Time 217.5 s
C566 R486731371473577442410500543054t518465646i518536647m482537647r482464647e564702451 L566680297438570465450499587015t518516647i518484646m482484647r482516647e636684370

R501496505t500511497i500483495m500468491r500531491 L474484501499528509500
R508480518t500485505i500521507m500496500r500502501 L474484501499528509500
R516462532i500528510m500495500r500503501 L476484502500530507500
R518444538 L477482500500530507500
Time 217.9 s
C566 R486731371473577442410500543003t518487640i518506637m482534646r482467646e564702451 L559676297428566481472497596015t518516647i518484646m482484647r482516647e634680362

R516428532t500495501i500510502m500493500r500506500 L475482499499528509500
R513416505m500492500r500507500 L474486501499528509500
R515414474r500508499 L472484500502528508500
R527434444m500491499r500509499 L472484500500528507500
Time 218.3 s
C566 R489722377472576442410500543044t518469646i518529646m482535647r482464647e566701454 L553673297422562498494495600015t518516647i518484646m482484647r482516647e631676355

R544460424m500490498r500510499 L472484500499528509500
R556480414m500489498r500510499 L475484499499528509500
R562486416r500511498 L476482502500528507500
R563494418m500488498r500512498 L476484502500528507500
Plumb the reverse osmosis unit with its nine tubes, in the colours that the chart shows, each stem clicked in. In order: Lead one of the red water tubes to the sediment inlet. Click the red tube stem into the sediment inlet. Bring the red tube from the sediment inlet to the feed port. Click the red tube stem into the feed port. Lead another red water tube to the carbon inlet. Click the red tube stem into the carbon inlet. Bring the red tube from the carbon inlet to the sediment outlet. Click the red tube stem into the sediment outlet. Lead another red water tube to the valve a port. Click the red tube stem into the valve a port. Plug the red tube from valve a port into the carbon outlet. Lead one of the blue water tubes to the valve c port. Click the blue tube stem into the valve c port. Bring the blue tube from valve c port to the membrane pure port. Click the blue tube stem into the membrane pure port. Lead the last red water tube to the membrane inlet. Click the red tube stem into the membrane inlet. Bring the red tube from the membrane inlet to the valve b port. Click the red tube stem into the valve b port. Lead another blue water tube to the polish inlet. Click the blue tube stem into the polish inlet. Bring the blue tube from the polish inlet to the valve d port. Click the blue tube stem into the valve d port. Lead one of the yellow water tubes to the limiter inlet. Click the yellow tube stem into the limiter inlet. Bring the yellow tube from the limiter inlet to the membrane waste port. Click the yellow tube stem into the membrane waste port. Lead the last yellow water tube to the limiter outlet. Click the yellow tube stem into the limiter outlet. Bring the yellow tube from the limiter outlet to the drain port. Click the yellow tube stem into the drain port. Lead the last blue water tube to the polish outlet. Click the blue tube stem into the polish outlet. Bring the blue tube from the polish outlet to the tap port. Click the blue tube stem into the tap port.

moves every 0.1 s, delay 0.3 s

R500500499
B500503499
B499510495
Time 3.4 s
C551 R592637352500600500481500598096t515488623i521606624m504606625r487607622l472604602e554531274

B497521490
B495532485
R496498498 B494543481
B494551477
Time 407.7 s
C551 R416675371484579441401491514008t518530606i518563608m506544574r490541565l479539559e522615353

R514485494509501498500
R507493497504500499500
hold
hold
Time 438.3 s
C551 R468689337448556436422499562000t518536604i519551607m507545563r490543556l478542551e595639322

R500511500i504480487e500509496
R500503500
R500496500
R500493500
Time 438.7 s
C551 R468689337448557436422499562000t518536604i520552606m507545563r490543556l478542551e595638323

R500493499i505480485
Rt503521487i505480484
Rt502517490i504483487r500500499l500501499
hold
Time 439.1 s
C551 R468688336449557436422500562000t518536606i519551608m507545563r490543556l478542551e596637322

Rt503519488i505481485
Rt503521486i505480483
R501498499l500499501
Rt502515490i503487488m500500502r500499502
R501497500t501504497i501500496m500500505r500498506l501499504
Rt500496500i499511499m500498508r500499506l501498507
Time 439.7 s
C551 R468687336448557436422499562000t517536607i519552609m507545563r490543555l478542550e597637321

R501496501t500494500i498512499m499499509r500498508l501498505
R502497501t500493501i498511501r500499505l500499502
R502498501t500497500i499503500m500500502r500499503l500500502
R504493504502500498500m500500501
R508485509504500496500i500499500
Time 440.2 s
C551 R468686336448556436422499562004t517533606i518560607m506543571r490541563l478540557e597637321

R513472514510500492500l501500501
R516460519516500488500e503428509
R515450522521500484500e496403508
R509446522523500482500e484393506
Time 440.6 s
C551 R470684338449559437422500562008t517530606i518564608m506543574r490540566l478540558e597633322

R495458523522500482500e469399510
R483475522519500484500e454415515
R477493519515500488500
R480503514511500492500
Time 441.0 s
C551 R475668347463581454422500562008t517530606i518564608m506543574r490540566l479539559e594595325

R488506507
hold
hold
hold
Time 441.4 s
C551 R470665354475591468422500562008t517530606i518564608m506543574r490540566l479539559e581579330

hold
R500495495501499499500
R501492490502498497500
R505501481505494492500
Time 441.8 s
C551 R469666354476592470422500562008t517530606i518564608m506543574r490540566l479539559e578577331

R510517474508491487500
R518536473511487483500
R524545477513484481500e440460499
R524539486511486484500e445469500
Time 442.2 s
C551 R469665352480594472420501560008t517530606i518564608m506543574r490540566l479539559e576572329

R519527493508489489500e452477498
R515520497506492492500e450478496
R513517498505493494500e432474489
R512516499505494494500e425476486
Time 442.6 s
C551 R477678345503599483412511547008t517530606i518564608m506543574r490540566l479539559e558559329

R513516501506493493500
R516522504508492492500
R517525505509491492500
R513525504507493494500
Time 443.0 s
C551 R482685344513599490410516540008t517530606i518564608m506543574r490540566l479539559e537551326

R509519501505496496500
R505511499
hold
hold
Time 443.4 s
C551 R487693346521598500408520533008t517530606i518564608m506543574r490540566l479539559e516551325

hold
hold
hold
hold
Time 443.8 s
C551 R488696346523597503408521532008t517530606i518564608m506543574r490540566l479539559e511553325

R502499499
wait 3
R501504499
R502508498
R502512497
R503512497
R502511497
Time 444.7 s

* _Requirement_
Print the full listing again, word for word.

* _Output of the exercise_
Time 217.5 s
C566 R486731371473577442410500543054t518465646i518536647m482537647r482464647e564702451 L566680297438570465450499587015t518516647i518484646m482484647r482516647e636684370

R501496505t500511497i500483495m500468491r500531491 L474484501499528509500
R508480518t500485505i500521507m500496500r500502501 L474484501499528509500
R516462532i500528510m500495500r500503501 L476484502500530507500
R518444538 L477482500500530507500
Time 217.9 s
C566 R486731371473577442410500543003t518487640i518506637m482534646r482467646e564702451 L559676297428566481472497596015t518516647i518484646m482484647r482516647e634680362

R516428532t500495501i500510502m500493500r500506500 L475482499499528509500
R513416505m500492500r500507500 L474486501499528509500
R515414474r500508499 L472484500502528508500
R527434444m500491499r500509499 L472484500500528507500
Time 218.3 s
C566 R489722377472576442410500543044t518469646i518529646m482535647r482464647e566701454 L553673297422562498494495600015t518516647i518484646m482484647r482516647e631676355

R544460424m500490498r500510499 L472484500499528509500
R556480414m500489498r500510499 L475484499499528509500
R562486416r500511498 L476482502500528507500
R563494418m500488498r500512498 L476484502500528507500
Plumb the reverse osmosis unit with its nine tubes, in the colours that the chart shows, each stem clicked in. In order: Lead one of the red water tubes to the sediment inlet. Click the red tube stem into the sediment inlet. Bring the red tube from the sediment inlet to the feed port. Click the red tube stem into the feed port. Lead another red water tube to the carbon inlet. Click the red tube stem into the carbon inlet. Bring the red tube from the carbon inlet to the sediment outlet. Click the red tube stem into the sediment outlet. Lead another red water tube to the valve a port. Click the red tube stem into the valve a port. Plug the red tube from valve a port into the carbon outlet. Lead one of the blue water tubes to the valve c port. Click the blue tube stem into the valve c port. Bring the blue tube from valve c port to the membrane pure port. Click the blue tube stem into the membrane pure port. Lead the last red water tube to the membrane inlet. Click the red tube stem into the membrane inlet. Bring the red tube from the membrane inlet to the valve b port. Click the red tube stem into the valve b port. Lead another blue water tube to the polish inlet. Click the blue tube stem into the polish inlet. Bring the blue tube from the polish inlet to the valve d port. Click the blue tube stem into the valve d port. Lead one of the yellow water tubes to the limiter inlet. Click the yellow tube stem into the limiter inlet. Bring the yellow tube from the limiter inlet to the membrane waste port. Click the yellow tube stem into the membrane waste port. Lead the last yellow water tube to the limiter outlet. Click the yellow tube stem into the limiter outlet. Bring the yellow tube from the limiter outlet to the drain port. Click the yellow tube stem into the drain port. Lead the last blue water tube to the polish outlet. Click the blue tube stem into the polish outlet. Bring the blue tube from the polish outlet to the tap port. Click the blue tube stem into the tap port.

moves every 0.1 s, delay 0.3 s

R500500499
B500503499
B499510495
Time 3.4 s
C551 R592637352500600500481500598096t515488623i521606624m504606625r487607622l472604602e554531274

B497521490
B495532485
R496498498 B494543481
B494551477
Time 407.7 s
C551 R416675371484579441401491514008t518530606i518563608m506544574r490541565l479539559e522615353

R514485494509501498500
R507493497504500499500
hold
hold
Time 438.3 s
C551 R468689337448556436422499562000t518536604i519551607m507545563r490543556l478542551e595639322

R500511500i504480487e500509496
R500503500
R500496500
R500493500
Time 438.7 s
C551 R468689337448557436422499562000t518536604i520552606m507545563r490543556l478542551e595638323

R500493499i505480485
Rt503521487i505480484
Rt502517490i504483487r500500499l500501499
hold
Time 439.1 s
C551 R468688336449557436422500562000t518536606i519551608m507545563r490543556l478542551e596637322

Rt503519488i505481485
Rt503521486i505480483
R501498499l500499501
Rt502515490i503487488m500500502r500499502
R501497500t501504497i501500496m500500505r500498506l501499504
Rt500496500i499511499m500498508r500499506l501498507
Time 439.7 s
C551 R468687336448557436422499562000t517536607i519552609m507545563r490543555l478542550e597637321

R501496501t500494500i498512499m499499509r500498508l501498505
R502497501t500493501i498511501r500499505l500499502
R502498501t500497500i499503500m500500502r500499503l500500502
R504493504502500498500m500500501
R508485509504500496500i500499500
Time 440.2 s
C551 R468686336448556436422499562004t517533606i518560607m506543571r490541563l478540557e597637321

R513472514510500492500l501500501
R516460519516500488500e503428509
R515450522521500484500e496403508
R509446522523500482500e484393506
Time 440.6 s
C551 R470684338449559437422500562008t517530606i518564608m506543574r490540566l478540558e597633322

R495458523522500482500e469399510
R483475522519500484500e454415515
R477493519515500488500
R480503514511500492500
Time 441.0 s
C551 R475668347463581454422500562008t517530606i518564608m506543574r490540566l479539559e594595325

R488506507
hold
hold
hold
Time 441.4 s
C551 R470665354475591468422500562008t517530606i518564608m506543574r490540566l479539559e581579330

hold
R500495495501499499500
R501492490502498497500
R505501481505494492500
Time 441.8 s
C551 R469666354476592470422500562008t517530606i518564608m506543574r490540566l479539559e578577331

R510517474508491487500
R518536473511487483500
R524545477513484481500e440460499
R524539486511486484500e445469500
Time 442.2 s
C551 R469665352480594472420501560008t517530606i518564608m506543574r490540566l479539559e576572329

R519527493508489489500e452477498
R515520497506492492500e450478496
R513517498505493494500e432474489
R512516499505494494500e425476486
Time 442.6 s
C551 R477678345503599483412511547008t517530606i518564608m506543574r490540566l479539559e558559329

R513516501506493493500
R516522504508492492500
R517525505509491492500
R513525504507493494500
Time 443.0 s
C551 R482685344513599490410516540008t517530606i518564608m506543574r490540566l479539559e537551326

R509519501505496496500
R505511499
hold
hold
Time 443.4 s
C551 R487693346521598500408520533008t517530606i518564608m506543574r490540566l479539559e516551325

hold
hold
hold
hold
Time 443.8 s
C551 R488696346523597503408521532008t517530606i518564608m506543574r490540566l479539559e511553325

R502499499
wait 3
R501504499
R502508498
R502512497
R503512497
R502511497
Time 444.7 s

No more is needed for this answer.